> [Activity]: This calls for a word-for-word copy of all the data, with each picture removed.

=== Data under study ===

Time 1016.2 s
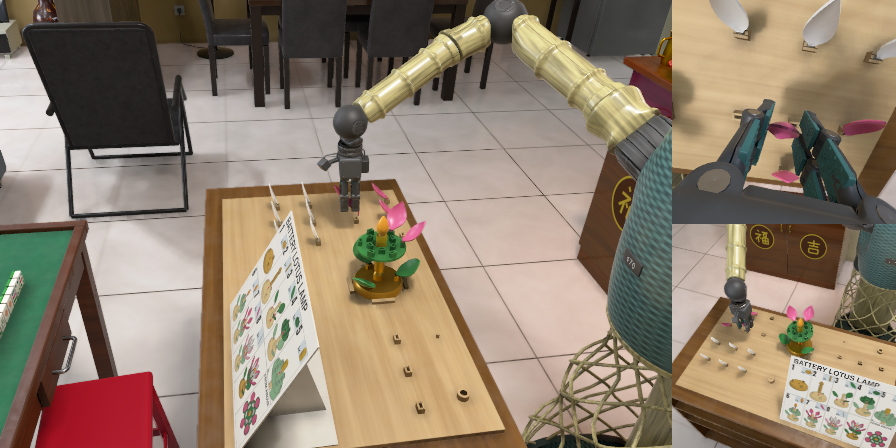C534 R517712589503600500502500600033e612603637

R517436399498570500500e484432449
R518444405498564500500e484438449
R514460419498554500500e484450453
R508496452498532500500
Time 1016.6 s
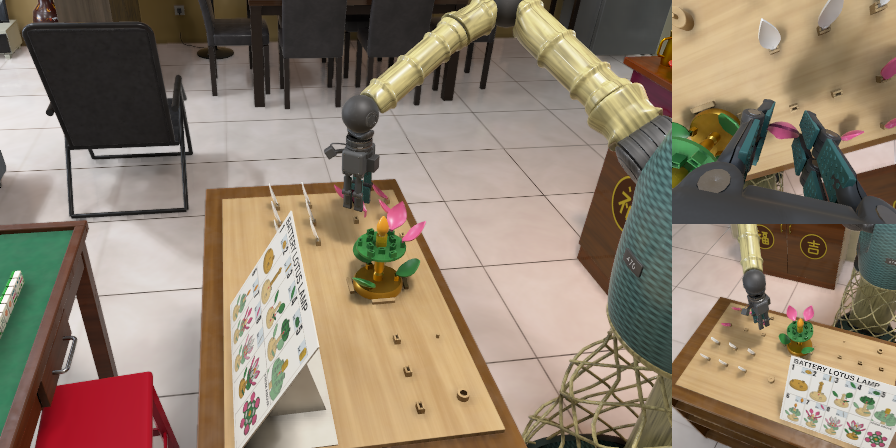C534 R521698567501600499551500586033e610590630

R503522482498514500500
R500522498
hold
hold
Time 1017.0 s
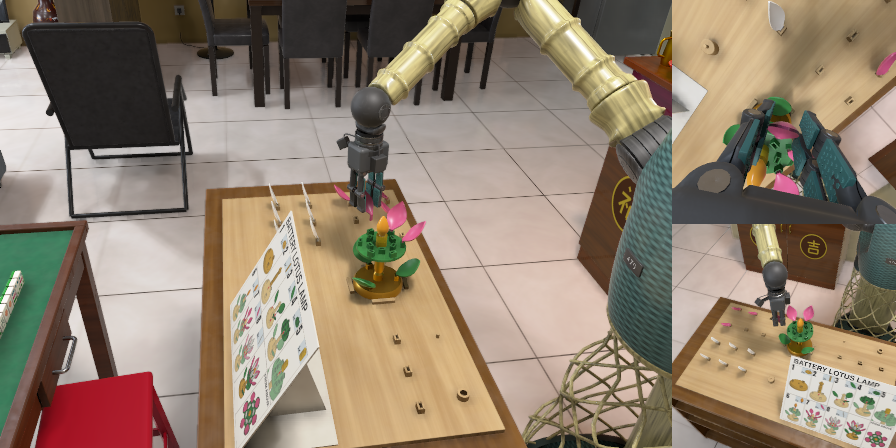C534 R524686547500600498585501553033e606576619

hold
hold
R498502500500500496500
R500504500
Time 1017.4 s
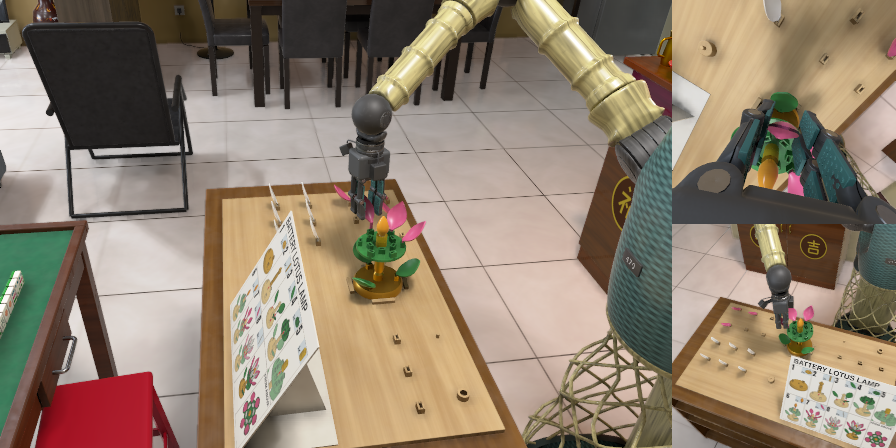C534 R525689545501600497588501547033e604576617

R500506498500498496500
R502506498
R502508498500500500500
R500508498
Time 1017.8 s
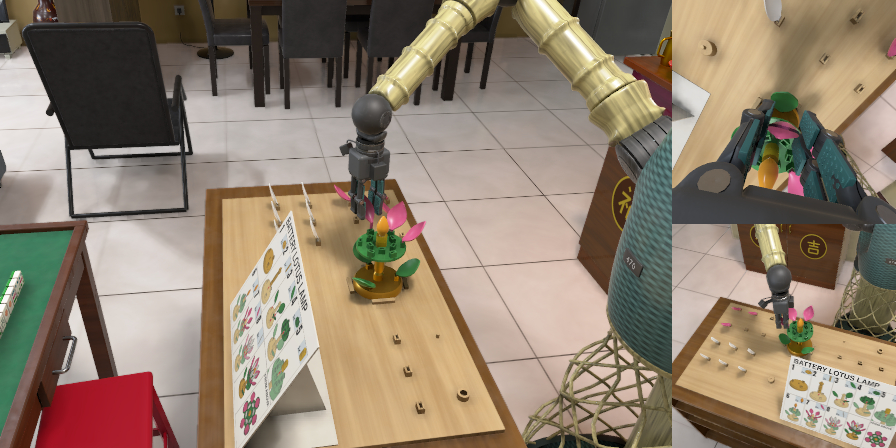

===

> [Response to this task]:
Time 1016.2 s
C534 R517712589503600500502500600033e612603637

R517436399498570500500e484432449
R518444405498564500500e484438449
R514460419498554500500e484450453
R508496452498532500500
Time 1016.6 s
C534 R521698567501600499551500586033e610590630

R503522482498514500500
R500522498
hold
hold
Time 1017.0 s
C534 R524686547500600498585501553033e606576619

hold
hold
R498502500500500496500
R500504500
Time 1017.4 s
C534 R525689545501600497588501547033e604576617

R500506498500498496500
R502506498
R502508498500500500500
R500508498
Time 1017.8 s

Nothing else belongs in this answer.